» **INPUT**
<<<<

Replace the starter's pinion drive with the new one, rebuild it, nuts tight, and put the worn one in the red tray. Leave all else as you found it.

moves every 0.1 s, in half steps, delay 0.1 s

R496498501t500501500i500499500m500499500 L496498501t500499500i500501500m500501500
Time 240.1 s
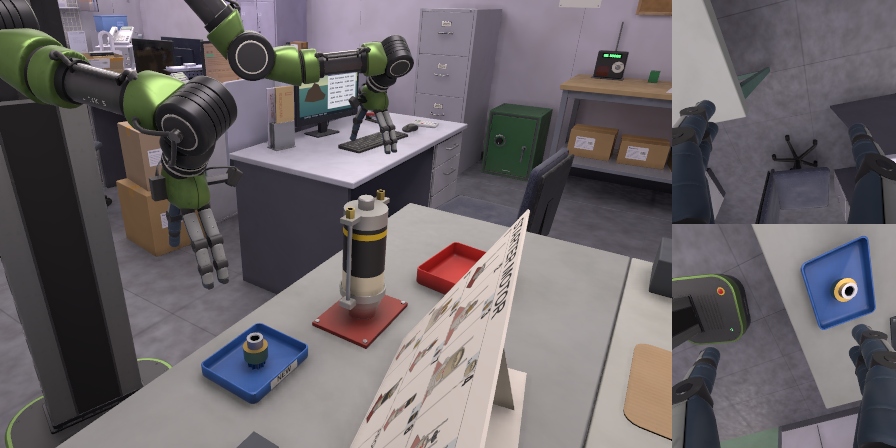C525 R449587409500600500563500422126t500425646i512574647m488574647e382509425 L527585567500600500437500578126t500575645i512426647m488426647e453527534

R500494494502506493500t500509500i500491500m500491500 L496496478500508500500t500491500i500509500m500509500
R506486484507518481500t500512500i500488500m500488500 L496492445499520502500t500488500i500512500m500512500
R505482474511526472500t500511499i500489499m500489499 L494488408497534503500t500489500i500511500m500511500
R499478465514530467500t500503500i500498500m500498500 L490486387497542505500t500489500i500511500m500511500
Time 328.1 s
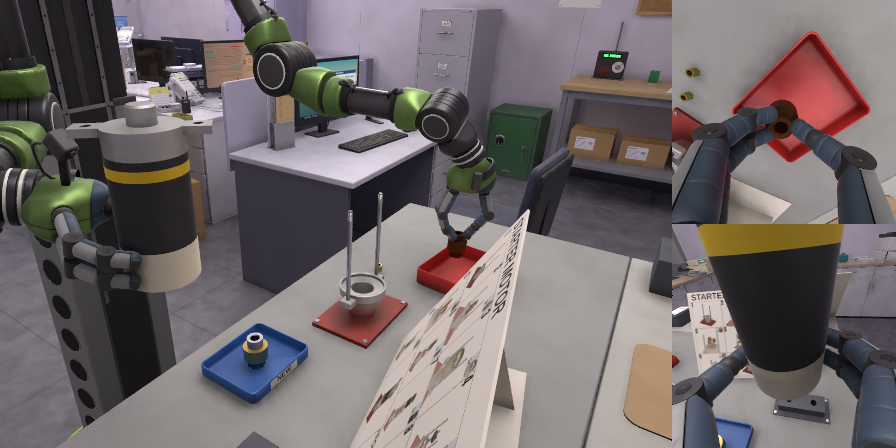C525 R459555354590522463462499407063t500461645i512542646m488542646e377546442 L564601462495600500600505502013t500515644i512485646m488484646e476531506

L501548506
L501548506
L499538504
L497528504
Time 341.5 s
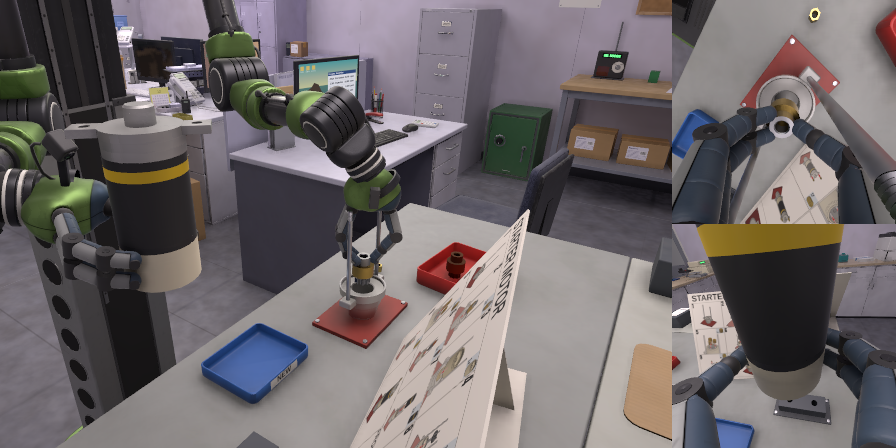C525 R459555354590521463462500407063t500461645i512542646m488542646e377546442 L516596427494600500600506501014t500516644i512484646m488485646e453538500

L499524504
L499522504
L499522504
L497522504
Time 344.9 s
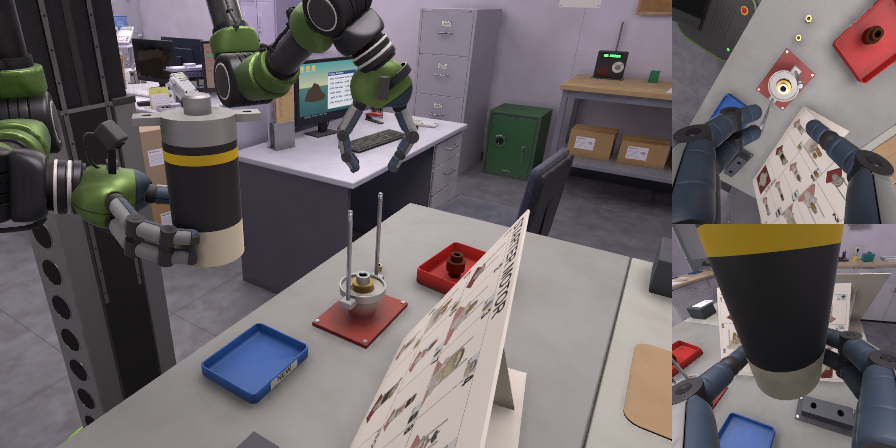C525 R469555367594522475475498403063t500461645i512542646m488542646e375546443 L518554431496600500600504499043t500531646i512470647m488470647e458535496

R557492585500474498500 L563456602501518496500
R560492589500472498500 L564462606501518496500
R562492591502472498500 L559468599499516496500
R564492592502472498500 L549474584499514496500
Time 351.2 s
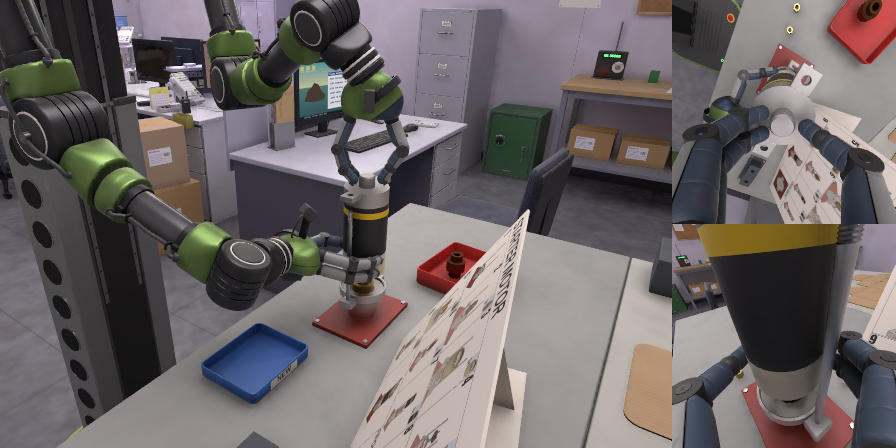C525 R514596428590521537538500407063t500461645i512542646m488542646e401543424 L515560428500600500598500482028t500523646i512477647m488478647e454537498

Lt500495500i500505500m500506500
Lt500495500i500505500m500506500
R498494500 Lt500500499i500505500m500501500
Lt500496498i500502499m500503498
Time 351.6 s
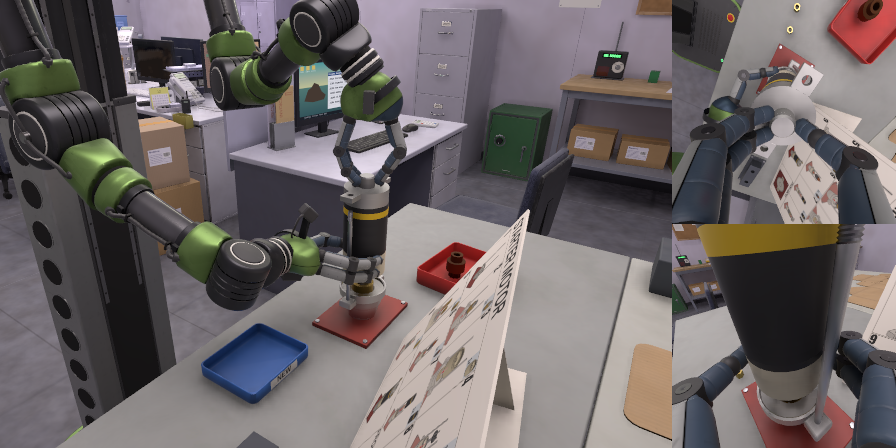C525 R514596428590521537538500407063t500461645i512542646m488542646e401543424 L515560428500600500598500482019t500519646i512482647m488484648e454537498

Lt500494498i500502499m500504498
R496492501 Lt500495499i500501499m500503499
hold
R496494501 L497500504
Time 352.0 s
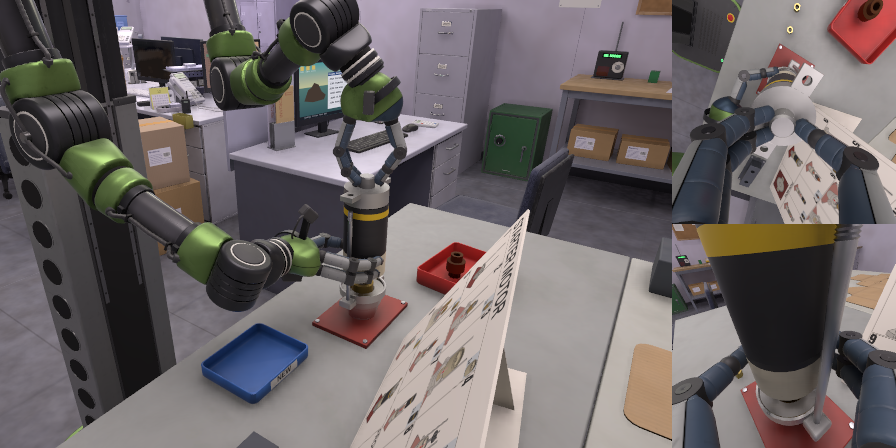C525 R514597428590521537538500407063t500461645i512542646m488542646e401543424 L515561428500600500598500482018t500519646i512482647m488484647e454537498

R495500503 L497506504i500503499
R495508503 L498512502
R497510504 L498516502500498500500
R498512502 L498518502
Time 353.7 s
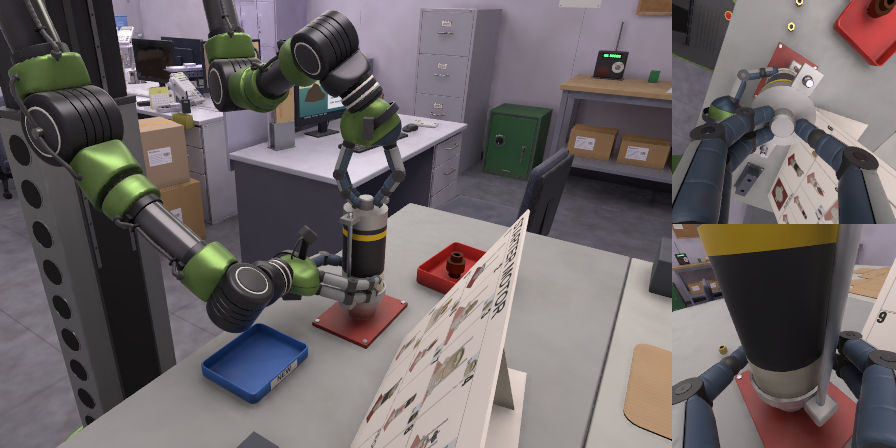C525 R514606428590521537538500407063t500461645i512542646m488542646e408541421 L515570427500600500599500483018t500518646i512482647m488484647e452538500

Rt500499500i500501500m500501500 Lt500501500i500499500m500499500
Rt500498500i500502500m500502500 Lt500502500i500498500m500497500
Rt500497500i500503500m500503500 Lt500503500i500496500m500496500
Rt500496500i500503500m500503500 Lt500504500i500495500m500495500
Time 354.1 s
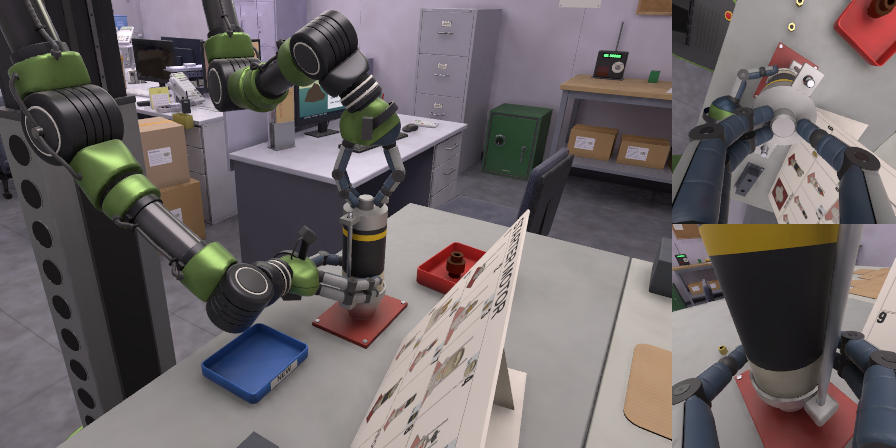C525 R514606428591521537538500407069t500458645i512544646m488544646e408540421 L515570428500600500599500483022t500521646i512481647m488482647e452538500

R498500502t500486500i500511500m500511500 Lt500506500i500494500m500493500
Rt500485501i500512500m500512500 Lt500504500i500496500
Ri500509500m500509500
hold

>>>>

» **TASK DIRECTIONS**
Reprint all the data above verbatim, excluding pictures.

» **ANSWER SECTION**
Replace the starter's pinion drive with the new one, rebuild it, nuts tight, and put the worn one in the red tray. Leave all else as you found it.

moves every 0.1 s, in half steps, delay 0.1 s

R496498501t500501500i500499500m500499500 L496498501t500499500i500501500m500501500
Time 240.1 s
C525 R449587409500600500563500422126t500425646i512574647m488574647e382509425 L527585567500600500437500578126t500575645i512426647m488426647e453527534

R500494494502506493500t500509500i500491500m500491500 L496496478500508500500t500491500i500509500m500509500
R506486484507518481500t500512500i500488500m500488500 L496492445499520502500t500488500i500512500m500512500
R505482474511526472500t500511499i500489499m500489499 L494488408497534503500t500489500i500511500m500511500
R499478465514530467500t500503500i500498500m500498500 L490486387497542505500t500489500i500511500m500511500
Time 328.1 s
C525 R459555354590522463462499407063t500461645i512542646m488542646e377546442 L564601462495600500600505502013t500515644i512485646m488484646e476531506

L501548506
L501548506
L499538504
L497528504
Time 341.5 s
C525 R459555354590521463462500407063t500461645i512542646m488542646e377546442 L516596427494600500600506501014t500516644i512484646m488485646e453538500

L499524504
L499522504
L499522504
L497522504
Time 344.9 s
C525 R469555367594522475475498403063t500461645i512542646m488542646e375546443 L518554431496600500600504499043t500531646i512470647m488470647e458535496

R557492585500474498500 L563456602501518496500
R560492589500472498500 L564462606501518496500
R562492591502472498500 L559468599499516496500
R564492592502472498500 L549474584499514496500
Time 351.2 s
C525 R514596428590521537538500407063t500461645i512542646m488542646e401543424 L515560428500600500598500482028t500523646i512477647m488478647e454537498

Lt500495500i500505500m500506500
Lt500495500i500505500m500506500
R498494500 Lt500500499i500505500m500501500
Lt500496498i500502499m500503498
Time 351.6 s
C525 R514596428590521537538500407063t500461645i512542646m488542646e401543424 L515560428500600500598500482019t500519646i512482647m488484648e454537498

Lt500494498i500502499m500504498
R496492501 Lt500495499i500501499m500503499
hold
R496494501 L497500504
Time 352.0 s
C525 R514597428590521537538500407063t500461645i512542646m488542646e401543424 L515561428500600500598500482018t500519646i512482647m488484647e454537498

R495500503 L497506504i500503499
R495508503 L498512502
R497510504 L498516502500498500500
R498512502 L498518502
Time 353.7 s
C525 R514606428590521537538500407063t500461645i512542646m488542646e408541421 L515570427500600500599500483018t500518646i512482647m488484647e452538500

Rt500499500i500501500m500501500 Lt500501500i500499500m500499500
Rt500498500i500502500m500502500 Lt500502500i500498500m500497500
Rt500497500i500503500m500503500 Lt500503500i500496500m500496500
Rt500496500i500503500m500503500 Lt500504500i500495500m500495500
Time 354.1 s
C525 R514606428591521537538500407069t500458645i512544646m488544646e408540421 L515570428500600500599500483022t500521646i512481647m488482647e452538500

R498500502t500486500i500511500m500511500 Lt500506500i500494500m500493500
Rt500485501i500512500m500512500 Lt500504500i500496500
Ri500509500m500509500
hold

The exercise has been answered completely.